Figure 2: Fixed Effects (Within transformation) Results Model (2)


The estimation results are reported in Figure 2. The OLS results (with cluster-robust standard errors) are compared to the fixed effects estimates in the table below.

Pooled OLS / FE comparison

Relative to FE
Pooled OLS suffers
from Omitted Variable Bias
In FE \(\upsilon_t\) in the error term drops out using the “within transformation”

Pooled OLS Ordinary s.e Fixed Effects Cluster s.e
Variable coef. std. error coef. std,error
CONCEN 0.3601 0.0586 0.1689 0.0495

Note the model degrees of freedom for the FE model (without cluster-robust standard errors). The degrees of freedom are \(\left\{NT - (K+1) - (N-1)\right\} = (NT - K - N) (4,596 -4 - 1,149) = 3,443\). The degrees of freedom for the FE model with cluster-robust standard errors is given by \(N-1=1,148\).

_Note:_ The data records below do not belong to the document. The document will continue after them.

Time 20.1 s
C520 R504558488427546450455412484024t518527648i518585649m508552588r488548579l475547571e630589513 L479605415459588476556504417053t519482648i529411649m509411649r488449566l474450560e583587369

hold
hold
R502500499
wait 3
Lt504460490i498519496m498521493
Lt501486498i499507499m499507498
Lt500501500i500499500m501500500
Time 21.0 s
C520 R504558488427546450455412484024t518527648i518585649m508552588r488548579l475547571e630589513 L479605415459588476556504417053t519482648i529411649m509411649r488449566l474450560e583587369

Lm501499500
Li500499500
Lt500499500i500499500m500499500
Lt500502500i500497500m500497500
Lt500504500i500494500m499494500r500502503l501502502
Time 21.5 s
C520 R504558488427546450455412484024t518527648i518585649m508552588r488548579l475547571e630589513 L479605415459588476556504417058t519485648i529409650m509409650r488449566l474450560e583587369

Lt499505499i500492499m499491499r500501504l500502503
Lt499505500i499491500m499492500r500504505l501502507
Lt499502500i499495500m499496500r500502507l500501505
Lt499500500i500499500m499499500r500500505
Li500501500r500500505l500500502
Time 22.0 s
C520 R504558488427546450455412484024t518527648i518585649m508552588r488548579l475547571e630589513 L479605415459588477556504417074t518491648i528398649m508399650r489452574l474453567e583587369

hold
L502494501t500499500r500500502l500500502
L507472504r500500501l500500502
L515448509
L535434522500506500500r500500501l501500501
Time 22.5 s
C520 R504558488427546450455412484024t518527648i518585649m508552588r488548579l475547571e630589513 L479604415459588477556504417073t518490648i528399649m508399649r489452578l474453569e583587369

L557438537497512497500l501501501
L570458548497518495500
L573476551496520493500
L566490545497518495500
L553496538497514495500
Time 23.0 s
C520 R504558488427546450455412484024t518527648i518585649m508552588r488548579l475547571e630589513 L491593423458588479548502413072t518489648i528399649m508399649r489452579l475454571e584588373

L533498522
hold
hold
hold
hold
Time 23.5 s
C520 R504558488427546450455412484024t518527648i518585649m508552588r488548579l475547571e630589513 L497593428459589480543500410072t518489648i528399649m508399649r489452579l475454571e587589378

Relative to the FE model, the time-invariant unobserved effect \(\upsilon_{i}\) represents an omitted variable in the pooled OLS model. The pooled OLS estimate of 0.3601 is greater than the FE estimate (which controls for \(\upsilon_{i}\)) of 0.1689.

Provided cities with higher values of \(\upsilon_{i}\) tend to have greater fares, this result would be consistent with an omitted variable bias in the pooled OLS model where \(\upsilon_{i}\) is positively correlated with \(\text{concen}_{i}\) - cities with higher values of \(\upsilon_{i}\) tend to also have less competition on air routes (larger market share of largest carriers).

(iv)

At the 5% level of significance, test the hypothesis that the pooled OLS model is the appropriate model, against the alternative that the Fixed Effects Model is the most appropriate. Your answer should clearly state the null and alternative hypothesis, the distribution of the test statistic, and your conclusion.

Test FE vs Pooled OLS

Restricted Model: Pooled OLS
Unrestricted: FE (Within) Model
not reject \(H_0: \rightarrow\) Pooled OLS
reject \(H_0: \rightarrow\) FE model

Solution
The null hypothesis is: \[ H\_{0} : \mbox{’fixed effects’ are jointly } = 0 \qquad H\_{A} : \mbox{at least one ’fixed effect’ } \ne 0 \] The test statistic will follow a F-distribution with \(M\) numerator degrees of freedom and $ = (NT-K-N) $ degrees of freedom. Here the number of restrictions \(M = (N-1) = 1,148\) where \(N\) represents the number of cross-sectional units (air routes) and the model degrees of freedom is \((NT-K-N) = (4,596 - 4 - 1,149) = 3,443\). The F critical value \(F_{c} \thickapprox 1.00\). The decision rule - reject \(H_{0}\) if the sample value of F test statistic exceeds the \(F_{c}\) critical value. Alternatively, reject \(H_{0}\) if the p-value for the sample value of the test statistic is less than \(\alpha = 0.05\).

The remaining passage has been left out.